Introduction


Genomics studies employ multiple independent lines of investigation to address a phenotype or complex genetic trait. This includes studying various forms of genomic variation (SNPs, CNVs, InDels) and gene expression (in multiple tissues) in a single phenotype. In addition, such studies might be carried out in a single or multiple species of interest (e.g, humans and other relevant model organisms). One of the common characteristics of such modern high-throughput experiments across -omics fields is that they produce long lists of genes. Integration of data at gene-level from multiple evidence layers has been shown to be an effective approach to identify and prioritize candidate genes in complex genetic traits. Here, we have implemented three methods to integrate gene-level data generated from multiple independent lines of investigation (Figure 1):

Figure 1: Overarching goal of the package

Figure 1: Overarching goal of the package


Background


Evidence layers

We mentioned about the integration of gene-level data from multiple evidence layers above. Here, we briefly explain what is referred to as an ‘evidence layer’ throughout this package. An evidence layer could be one of the multiple independent lines of investigation. Those independent lines of investigation may use a same method (e.g GWAS) to study the phenotype in independent sample groups (e.g GWAS studies carried out by different labs to study the same phenotype). Alternatively, the independent lines of investigation may use different methods (e.g SNP, CNV, RNA, miRNA) to study the phenotype in same or independent sample groups. Instead, the independent lines of investigation may employ multiple methods to study the same phenotype in different tissues or altogether in different species. However, the definition of phenotype and phenotypic homogeneity (less variability in phenotypic characterization) is very crucial in this kind of integrative studies. Examples of evidence layers are shown below in Figure 2.

Figure 2: Evidence layers

Figure 2: Evidence layers

Handling of duplicate genes

There is a possibility that some genes are detected several times within an evidence layer. Let us assume a case, where gene-level data is being integrated from evidence layers like SNP, CNV, RNA expression and miRNA expression. Gene ABCD is detected several times within a single evidence layer (say using SNP data). Even if gene ABCD is not detected across other evidence layers, it would still likely receive an inflated rank because of increased frequency within SNP data. To avoid such bias, duplicate genes are counted only once (as a single vote) within each evidence layer in all the three methods implemented in this package.
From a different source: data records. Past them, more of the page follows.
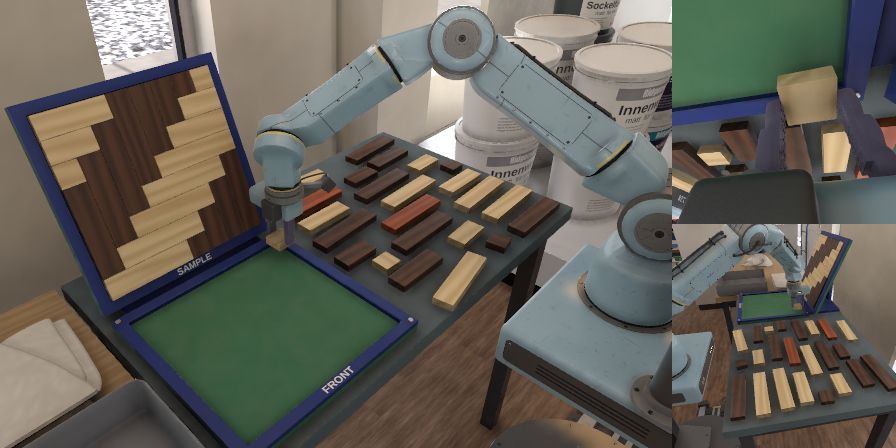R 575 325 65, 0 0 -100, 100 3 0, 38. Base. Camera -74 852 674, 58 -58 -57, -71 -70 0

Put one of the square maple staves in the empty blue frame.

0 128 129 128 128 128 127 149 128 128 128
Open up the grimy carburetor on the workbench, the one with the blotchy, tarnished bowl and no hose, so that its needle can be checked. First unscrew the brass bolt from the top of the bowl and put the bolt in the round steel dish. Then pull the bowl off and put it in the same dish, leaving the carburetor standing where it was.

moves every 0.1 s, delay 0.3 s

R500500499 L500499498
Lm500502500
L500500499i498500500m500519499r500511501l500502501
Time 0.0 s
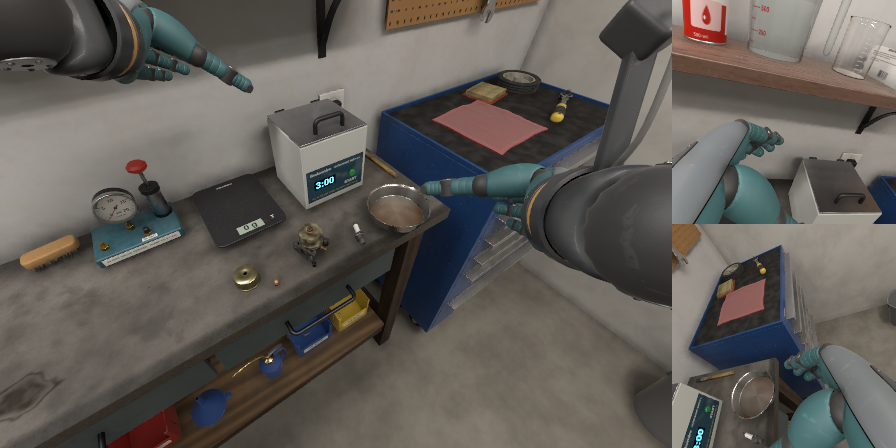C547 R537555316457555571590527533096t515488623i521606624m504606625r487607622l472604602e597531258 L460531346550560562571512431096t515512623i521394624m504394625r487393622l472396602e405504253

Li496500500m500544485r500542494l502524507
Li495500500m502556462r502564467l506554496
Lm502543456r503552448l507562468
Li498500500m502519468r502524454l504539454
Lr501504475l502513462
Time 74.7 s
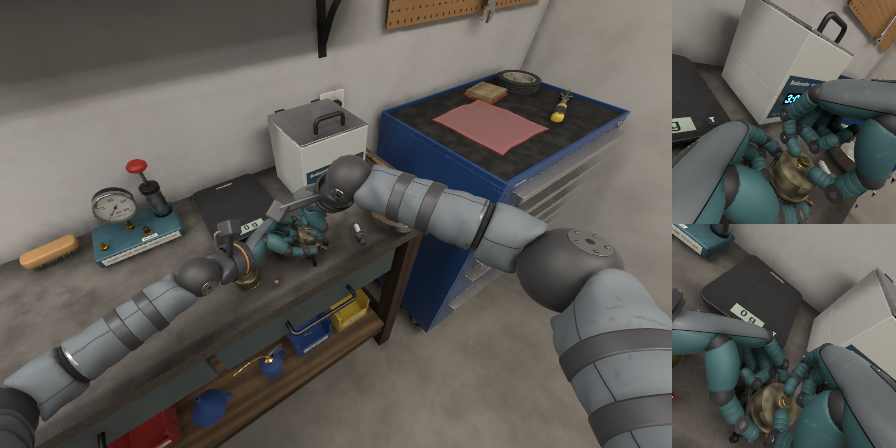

When retaining duplicate genes, those with significant statistic (low p-values or high effect-size) were retained.

File format

The required input file format is quite straightforward. A tab-delimited text file is required with no header (no column names). The text file should contain at least three columns: the first column contains gene symbols (or names), the second column indicates the type of evidence layer (see more about evidence layers), and the third column contains a significance statistic (e.g, p-value or effect size), which is a non-negative numeric value. For example, the file should look like this:

##      V1   V2    V3
## 1 FKUZZ GWAS 0.587
## 2 HZEAY GWAS 0.402
## 3 HMMJI GWAS 0.903
## 4 ROTUC GWAS 0.317
## 5 BHXYZ GWAS 0.678
## 6 ECXSC GWAS 0.964

However, for the Convergent Evidence scores (CE) method, the first two columns described above are sufficient. CE method does not incorporate significance statistic while ranking genes.


Convergent Evidence (CE) method


Convergent Evidence (CE) method aggregates ranks of genes based on a weighted vote counting method. A conceptually similar gene-level integration has been succesfully used to prioritize candidate genes in neuropsychiatric diseases (e.g., Ayalew M, 2012, Mol Psychiatry).

Here, to rank genes, we compute convergent evidence scores. The convergent evidence score of gene \(G\) is given by \[CE(G)=CE(G_{L_1})/n(L_1)+....CE(G_{L_n})/n(L_n)\] Here \(CE(G_{L_i})\) refers to the self-importance of evidence layer-i, while \(n(L_i)\) refers to the number of genes within evidence layer-i. However, in several instances determining the importance of an evidence layer by the number of genes within that evidence layer may not be biologically meaningful. To accommodate this issue, we propose two other ways to compute convergent evidence scores. One of them is to ignore the numer of genes within each layer, thus \[CE(G)=CE(G_{L_1})+....CE(G_{L_n})\] In this case, the convergent evidence score would be equivalent to the primitive vote counting. Another alternative method enables the researchers to determine the importnace of each layer based on their own intuition. This involves assigning custom weights to each evidence layer based on their expert knowledge in the field. For example, when a researcher knows that a specific technology-based findings could yield less reproducible findings, such evidence layer could be given a relatively less weight compared to the other evidence layers. Another objective way of assigning custom weights to each evidence layer could be based on the sample sizes of each evidence layer. In this case convergent evidence score \[CE(G)=CE(G_{L_1})*w(L_1)+....CE(G_{L_n})*w(L_n)\] where \(w(L_i)\) refers to the custom weight assigned to evidence layer-i.